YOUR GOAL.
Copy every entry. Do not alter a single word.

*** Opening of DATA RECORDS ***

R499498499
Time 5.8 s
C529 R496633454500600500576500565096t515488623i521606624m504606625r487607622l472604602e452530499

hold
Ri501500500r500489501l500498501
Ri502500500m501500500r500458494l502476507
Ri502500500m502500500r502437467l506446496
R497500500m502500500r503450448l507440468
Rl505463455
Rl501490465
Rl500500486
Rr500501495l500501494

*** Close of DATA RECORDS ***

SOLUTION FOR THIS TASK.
R499498499
Time 5.8 s
C529 R496633454500600500576500565096t515488623i521606624m504606625r487607622l472604602e452530499

hold
Ri501500500r500489501l500498501
Ri502500500m501500500r500458494l502476507
Ri502500500m502500500r502437467l506446496
R497500500m502500500r503450448l507440468
Rl505463455
Rl501490465
Rl500500486
Rr500501495l500501494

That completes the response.